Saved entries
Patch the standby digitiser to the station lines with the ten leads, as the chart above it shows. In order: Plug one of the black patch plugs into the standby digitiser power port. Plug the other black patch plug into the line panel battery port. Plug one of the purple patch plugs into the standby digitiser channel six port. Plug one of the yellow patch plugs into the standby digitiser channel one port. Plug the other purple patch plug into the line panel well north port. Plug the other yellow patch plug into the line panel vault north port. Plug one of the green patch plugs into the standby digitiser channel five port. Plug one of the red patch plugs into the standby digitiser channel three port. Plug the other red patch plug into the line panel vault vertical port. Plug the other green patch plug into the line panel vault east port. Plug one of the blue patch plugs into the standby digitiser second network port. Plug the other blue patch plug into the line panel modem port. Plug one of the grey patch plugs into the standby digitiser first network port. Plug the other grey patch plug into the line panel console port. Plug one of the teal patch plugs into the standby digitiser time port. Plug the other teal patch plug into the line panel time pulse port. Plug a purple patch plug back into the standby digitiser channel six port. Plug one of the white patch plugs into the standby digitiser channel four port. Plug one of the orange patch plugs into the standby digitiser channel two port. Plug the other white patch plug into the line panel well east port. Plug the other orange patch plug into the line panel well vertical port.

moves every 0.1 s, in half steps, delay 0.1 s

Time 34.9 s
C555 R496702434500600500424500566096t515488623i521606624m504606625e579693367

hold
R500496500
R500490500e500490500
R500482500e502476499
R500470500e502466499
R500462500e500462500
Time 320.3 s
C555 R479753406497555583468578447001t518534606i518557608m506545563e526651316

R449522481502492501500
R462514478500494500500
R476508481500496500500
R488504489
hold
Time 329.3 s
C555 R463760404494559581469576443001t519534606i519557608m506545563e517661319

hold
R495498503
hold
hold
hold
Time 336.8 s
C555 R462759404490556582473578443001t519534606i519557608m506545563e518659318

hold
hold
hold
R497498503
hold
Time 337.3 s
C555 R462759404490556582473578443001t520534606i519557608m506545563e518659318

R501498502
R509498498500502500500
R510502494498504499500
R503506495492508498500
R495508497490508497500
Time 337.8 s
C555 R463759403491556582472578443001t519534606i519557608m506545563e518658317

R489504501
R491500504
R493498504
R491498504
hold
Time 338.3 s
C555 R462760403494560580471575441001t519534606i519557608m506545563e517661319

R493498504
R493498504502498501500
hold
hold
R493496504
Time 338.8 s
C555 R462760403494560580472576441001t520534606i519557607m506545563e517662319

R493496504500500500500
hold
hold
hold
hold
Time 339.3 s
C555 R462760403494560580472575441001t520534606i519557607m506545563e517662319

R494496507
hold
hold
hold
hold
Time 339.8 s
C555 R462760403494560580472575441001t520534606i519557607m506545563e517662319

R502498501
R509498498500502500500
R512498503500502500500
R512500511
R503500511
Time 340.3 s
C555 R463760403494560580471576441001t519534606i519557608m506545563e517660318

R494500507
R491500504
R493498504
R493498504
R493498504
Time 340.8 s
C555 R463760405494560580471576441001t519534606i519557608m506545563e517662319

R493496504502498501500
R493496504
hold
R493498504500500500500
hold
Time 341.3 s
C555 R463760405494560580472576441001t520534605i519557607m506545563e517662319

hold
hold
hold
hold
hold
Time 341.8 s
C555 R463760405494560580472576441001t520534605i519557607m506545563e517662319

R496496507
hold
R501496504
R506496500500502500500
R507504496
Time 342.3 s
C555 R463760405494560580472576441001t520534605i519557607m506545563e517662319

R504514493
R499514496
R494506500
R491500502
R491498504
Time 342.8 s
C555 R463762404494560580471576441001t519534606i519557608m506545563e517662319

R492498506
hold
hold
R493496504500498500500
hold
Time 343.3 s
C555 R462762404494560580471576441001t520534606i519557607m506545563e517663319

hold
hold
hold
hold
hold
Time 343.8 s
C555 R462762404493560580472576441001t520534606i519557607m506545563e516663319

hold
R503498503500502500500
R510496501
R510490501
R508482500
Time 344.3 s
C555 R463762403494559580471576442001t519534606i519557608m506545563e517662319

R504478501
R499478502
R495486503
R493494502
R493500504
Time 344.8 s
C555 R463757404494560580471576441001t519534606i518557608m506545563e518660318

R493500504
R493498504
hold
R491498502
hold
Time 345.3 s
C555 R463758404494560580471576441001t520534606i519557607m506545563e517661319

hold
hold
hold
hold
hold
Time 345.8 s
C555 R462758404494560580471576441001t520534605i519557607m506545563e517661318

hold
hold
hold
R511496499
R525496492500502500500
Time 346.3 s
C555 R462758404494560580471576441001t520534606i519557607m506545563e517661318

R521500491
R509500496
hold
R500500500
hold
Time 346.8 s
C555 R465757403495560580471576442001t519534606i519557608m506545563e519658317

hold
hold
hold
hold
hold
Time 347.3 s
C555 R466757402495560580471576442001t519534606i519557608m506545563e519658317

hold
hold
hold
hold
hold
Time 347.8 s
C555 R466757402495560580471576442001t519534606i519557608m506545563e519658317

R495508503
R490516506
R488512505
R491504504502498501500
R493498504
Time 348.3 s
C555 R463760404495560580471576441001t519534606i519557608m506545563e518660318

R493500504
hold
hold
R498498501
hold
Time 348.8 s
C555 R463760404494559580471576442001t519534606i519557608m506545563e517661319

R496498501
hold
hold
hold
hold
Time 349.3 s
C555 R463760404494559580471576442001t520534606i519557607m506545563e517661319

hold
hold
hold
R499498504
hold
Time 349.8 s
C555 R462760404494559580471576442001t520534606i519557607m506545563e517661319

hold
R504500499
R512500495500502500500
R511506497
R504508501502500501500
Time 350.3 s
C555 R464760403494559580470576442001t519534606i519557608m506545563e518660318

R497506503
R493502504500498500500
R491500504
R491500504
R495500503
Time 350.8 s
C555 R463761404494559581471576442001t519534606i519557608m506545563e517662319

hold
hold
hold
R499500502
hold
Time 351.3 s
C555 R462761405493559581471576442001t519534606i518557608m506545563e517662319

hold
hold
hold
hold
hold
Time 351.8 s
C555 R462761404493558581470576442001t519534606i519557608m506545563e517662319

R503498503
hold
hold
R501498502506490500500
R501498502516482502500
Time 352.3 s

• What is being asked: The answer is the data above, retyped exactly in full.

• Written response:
Patch the standby digitiser to the station lines with the ten leads, as the chart above it shows. In order: Plug one of the black patch plugs into the standby digitiser power port. Plug the other black patch plug into the line panel battery port. Plug one of the purple patch plugs into the standby digitiser channel six port. Plug one of the yellow patch plugs into the standby digitiser channel one port. Plug the other purple patch plug into the line panel well north port. Plug the other yellow patch plug into the line panel vault north port. Plug one of the green patch plugs into the standby digitiser channel five port. Plug one of the red patch plugs into the standby digitiser channel three port. Plug the other red patch plug into the line panel vault vertical port. Plug the other green patch plug into the line panel vault east port. Plug one of the blue patch plugs into the standby digitiser second network port. Plug the other blue patch plug into the line panel modem port. Plug one of the grey patch plugs into the standby digitiser first network port. Plug the other grey patch plug into the line panel console port. Plug one of the teal patch plugs into the standby digitiser time port. Plug the other teal patch plug into the line panel time pulse port. Plug a purple patch plug back into the standby digitiser channel six port. Plug one of the white patch plugs into the standby digitiser channel four port. Plug one of the orange patch plugs into the standby digitiser channel two port. Plug the other white patch plug into the line panel well east port. Plug the other orange patch plug into the line panel well vertical port.

moves every 0.1 s, in half steps, delay 0.1 s

Time 34.9 s
C555 R496702434500600500424500566096t515488623i521606624m504606625e579693367

hold
R500496500
R500490500e500490500
R500482500e502476499
R500470500e502466499
R500462500e500462500
Time 320.3 s
C555 R479753406497555583468578447001t518534606i518557608m506545563e526651316

R449522481502492501500
R462514478500494500500
R476508481500496500500
R488504489
hold
Time 329.3 s
C555 R463760404494559581469576443001t519534606i519557608m506545563e517661319

hold
R495498503
hold
hold
hold
Time 336.8 s
C555 R462759404490556582473578443001t519534606i519557608m506545563e518659318

hold
hold
hold
R497498503
hold
Time 337.3 s
C555 R462759404490556582473578443001t520534606i519557608m506545563e518659318

R501498502
R509498498500502500500
R510502494498504499500
R503506495492508498500
R495508497490508497500
Time 337.8 s
C555 R463759403491556582472578443001t519534606i519557608m506545563e518658317

R489504501
R491500504
R493498504
R491498504
hold
Time 338.3 s
C555 R462760403494560580471575441001t519534606i519557608m506545563e517661319

R493498504
R493498504502498501500
hold
hold
R493496504
Time 338.8 s
C555 R462760403494560580472576441001t520534606i519557607m506545563e517662319

R493496504500500500500
hold
hold
hold
hold
Time 339.3 s
C555 R462760403494560580472575441001t520534606i519557607m506545563e517662319

R494496507
hold
hold
hold
hold
Time 339.8 s
C555 R462760403494560580472575441001t520534606i519557607m506545563e517662319

R502498501
R509498498500502500500
R512498503500502500500
R512500511
R503500511
Time 340.3 s
C555 R463760403494560580471576441001t519534606i519557608m506545563e517660318

R494500507
R491500504
R493498504
R493498504
R493498504
Time 340.8 s
C555 R463760405494560580471576441001t519534606i519557608m506545563e517662319

R493496504502498501500
R493496504
hold
R493498504500500500500
hold
Time 341.3 s
C555 R463760405494560580472576441001t520534605i519557607m506545563e517662319

hold
hold
hold
hold
hold
Time 341.8 s
C555 R463760405494560580472576441001t520534605i519557607m506545563e517662319

R496496507
hold
R501496504
R506496500500502500500
R507504496
Time 342.3 s
C555 R463760405494560580472576441001t520534605i519557607m506545563e517662319

R504514493
R499514496
R494506500
R491500502
R491498504
Time 342.8 s
C555 R463762404494560580471576441001t519534606i519557608m506545563e517662319

R492498506
hold
hold
R493496504500498500500
hold
Time 343.3 s
C555 R462762404494560580471576441001t520534606i519557607m506545563e517663319

hold
hold
hold
hold
hold
Time 343.8 s
C555 R462762404493560580472576441001t520534606i519557607m506545563e516663319

hold
R503498503500502500500
R510496501
R510490501
R508482500
Time 344.3 s
C555 R463762403494559580471576442001t519534606i519557608m506545563e517662319

R504478501
R499478502
R495486503
R493494502
R493500504
Time 344.8 s
C555 R463757404494560580471576441001t519534606i518557608m506545563e518660318

R493500504
R493498504
hold
R491498502
hold
Time 345.3 s
C555 R463758404494560580471576441001t520534606i519557607m506545563e517661319

hold
hold
hold
hold
hold
Time 345.8 s
C555 R462758404494560580471576441001t520534605i519557607m506545563e517661318

hold
hold
hold
R511496499
R525496492500502500500
Time 346.3 s
C555 R462758404494560580471576441001t520534606i519557607m506545563e517661318

R521500491
R509500496
hold
R500500500
hold
Time 346.8 s
C555 R465757403495560580471576442001t519534606i519557608m506545563e519658317

hold
hold
hold
hold
hold
Time 347.3 s
C555 R466757402495560580471576442001t519534606i519557608m506545563e519658317

hold
hold
hold
hold
hold
Time 347.8 s
C555 R466757402495560580471576442001t519534606i519557608m506545563e519658317

R495508503
R490516506
R488512505
R491504504502498501500
R493498504
Time 348.3 s
C555 R463760404495560580471576441001t519534606i519557608m506545563e518660318

R493500504
hold
hold
R498498501
hold
Time 348.8 s
C555 R463760404494559580471576442001t519534606i519557608m506545563e517661319

R496498501
hold
hold
hold
hold
Time 349.3 s
C555 R463760404494559580471576442001t520534606i519557607m506545563e517661319

hold
hold
hold
R499498504
hold
Time 349.8 s
C555 R462760404494559580471576442001t520534606i519557607m506545563e517661319

hold
R504500499
R512500495500502500500
R511506497
R504508501502500501500
Time 350.3 s
C555 R464760403494559580470576442001t519534606i519557608m506545563e518660318

R497506503
R493502504500498500500
R491500504
R491500504
R495500503
Time 350.8 s
C555 R463761404494559581471576442001t519534606i519557608m506545563e517662319

hold
hold
hold
R499500502
hold
Time 351.3 s
C555 R462761405493559581471576442001t519534606i518557608m506545563e517662319

hold
hold
hold
hold
hold
Time 351.8 s
C555 R462761404493558581470576442001t519534606i519557608m506545563e517662319

R503498503
hold
hold
R501498502506490500500
R501498502516482502500
Time 352.3 s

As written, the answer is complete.